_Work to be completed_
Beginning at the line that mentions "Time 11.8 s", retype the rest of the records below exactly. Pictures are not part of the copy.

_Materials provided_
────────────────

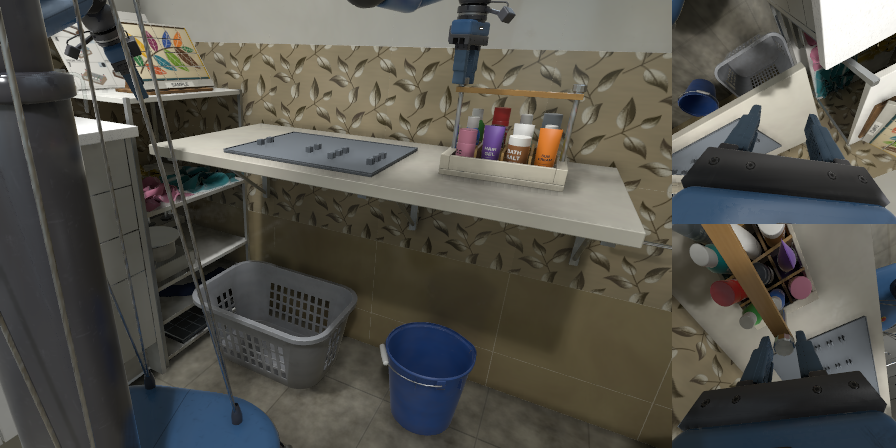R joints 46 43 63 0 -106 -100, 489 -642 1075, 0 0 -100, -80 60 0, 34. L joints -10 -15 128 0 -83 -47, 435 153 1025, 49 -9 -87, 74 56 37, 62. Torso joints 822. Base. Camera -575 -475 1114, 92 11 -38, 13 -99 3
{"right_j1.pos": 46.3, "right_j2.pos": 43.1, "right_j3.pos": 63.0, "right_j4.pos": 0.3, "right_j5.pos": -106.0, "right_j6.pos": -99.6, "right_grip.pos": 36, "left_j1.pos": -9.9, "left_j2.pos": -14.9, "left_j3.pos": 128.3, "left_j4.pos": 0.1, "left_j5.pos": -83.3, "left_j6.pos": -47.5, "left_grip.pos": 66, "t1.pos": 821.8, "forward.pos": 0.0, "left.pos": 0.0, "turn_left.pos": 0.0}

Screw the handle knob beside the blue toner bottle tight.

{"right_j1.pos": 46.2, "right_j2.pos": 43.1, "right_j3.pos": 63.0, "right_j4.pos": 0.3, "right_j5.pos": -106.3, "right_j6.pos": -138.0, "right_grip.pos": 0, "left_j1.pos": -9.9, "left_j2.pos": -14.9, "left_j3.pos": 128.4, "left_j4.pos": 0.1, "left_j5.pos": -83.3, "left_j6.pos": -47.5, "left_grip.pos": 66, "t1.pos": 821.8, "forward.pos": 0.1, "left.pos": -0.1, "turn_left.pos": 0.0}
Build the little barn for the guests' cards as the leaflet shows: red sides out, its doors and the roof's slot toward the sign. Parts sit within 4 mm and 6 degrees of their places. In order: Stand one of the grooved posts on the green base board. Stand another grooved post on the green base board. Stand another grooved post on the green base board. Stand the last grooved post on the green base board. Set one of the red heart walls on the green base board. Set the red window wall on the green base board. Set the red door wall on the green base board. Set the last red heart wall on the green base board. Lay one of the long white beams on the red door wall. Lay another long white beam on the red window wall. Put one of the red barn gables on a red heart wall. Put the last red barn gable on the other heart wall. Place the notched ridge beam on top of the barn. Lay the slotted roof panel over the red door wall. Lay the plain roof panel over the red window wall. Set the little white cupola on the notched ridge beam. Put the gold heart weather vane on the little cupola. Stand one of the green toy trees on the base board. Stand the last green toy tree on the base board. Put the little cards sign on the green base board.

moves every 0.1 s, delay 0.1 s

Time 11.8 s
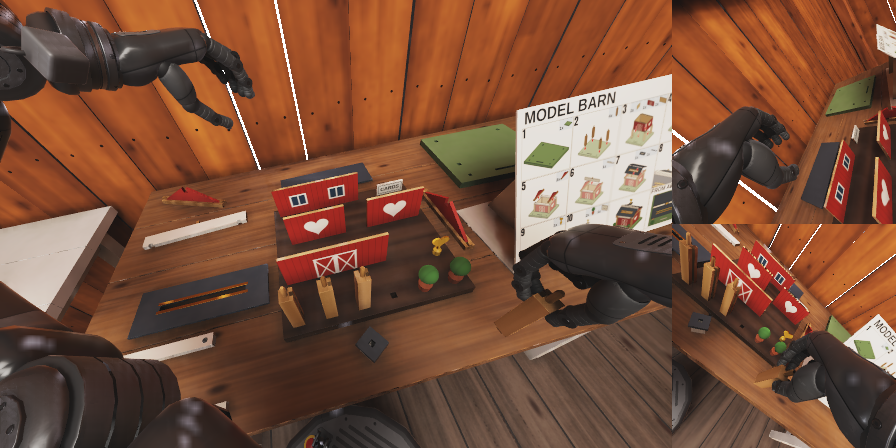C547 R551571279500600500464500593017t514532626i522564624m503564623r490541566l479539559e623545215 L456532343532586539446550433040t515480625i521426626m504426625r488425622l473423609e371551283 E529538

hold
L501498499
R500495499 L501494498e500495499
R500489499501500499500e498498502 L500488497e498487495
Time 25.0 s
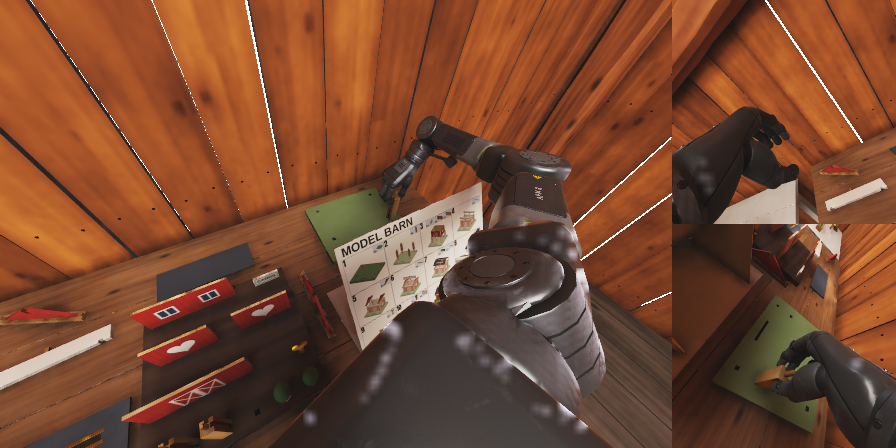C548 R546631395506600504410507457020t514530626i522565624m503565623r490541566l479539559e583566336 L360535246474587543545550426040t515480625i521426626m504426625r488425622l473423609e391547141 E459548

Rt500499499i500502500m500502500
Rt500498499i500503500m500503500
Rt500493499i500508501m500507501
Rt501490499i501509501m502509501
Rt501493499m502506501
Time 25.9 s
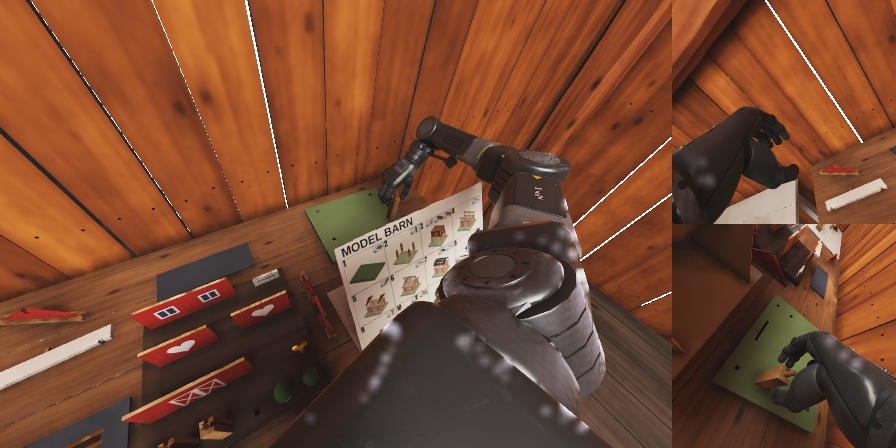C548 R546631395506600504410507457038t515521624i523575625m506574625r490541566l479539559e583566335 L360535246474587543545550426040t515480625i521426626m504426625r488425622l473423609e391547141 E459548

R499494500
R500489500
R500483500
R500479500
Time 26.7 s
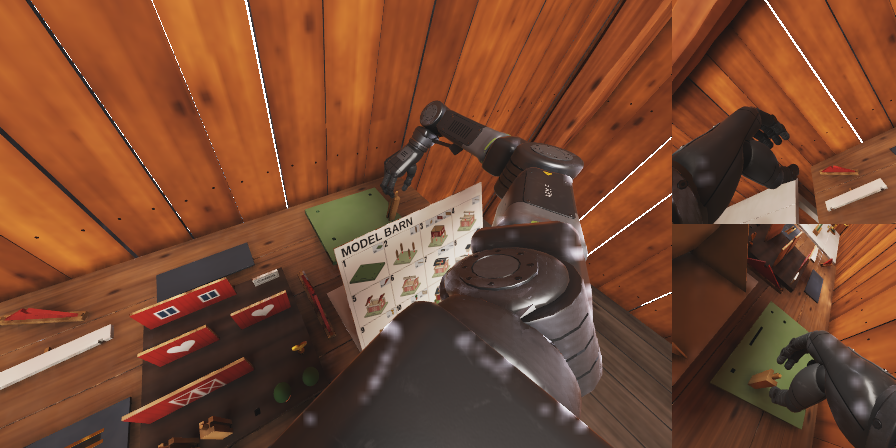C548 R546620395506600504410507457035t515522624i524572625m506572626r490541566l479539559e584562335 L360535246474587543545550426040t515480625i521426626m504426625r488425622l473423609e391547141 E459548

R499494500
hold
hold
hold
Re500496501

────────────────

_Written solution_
Time 11.8 s
C547 R551571279500600500464500593017t514532626i522564624m503564623r490541566l479539559e623545215 L456532343532586539446550433040t515480625i521426626m504426625r488425622l473423609e371551283 E529538

hold
L501498499
R500495499 L501494498e500495499
R500489499501500499500e498498502 L500488497e498487495
Time 25.0 s
C548 R546631395506600504410507457020t514530626i522565624m503565623r490541566l479539559e583566336 L360535246474587543545550426040t515480625i521426626m504426625r488425622l473423609e391547141 E459548

Rt500499499i500502500m500502500
Rt500498499i500503500m500503500
Rt500493499i500508501m500507501
Rt501490499i501509501m502509501
Rt501493499m502506501
Time 25.9 s
C548 R546631395506600504410507457038t515521624i523575625m506574625r490541566l479539559e583566335 L360535246474587543545550426040t515480625i521426626m504426625r488425622l473423609e391547141 E459548

R499494500
R500489500
R500483500
R500479500
Time 26.7 s
C548 R546620395506600504410507457035t515522624i524572625m506572626r490541566l479539559e584562335 L360535246474587543545550426040t515480625i521426626m504426625r488425622l473423609e391547141 E459548

R499494500
hold
hold
hold
Re500496501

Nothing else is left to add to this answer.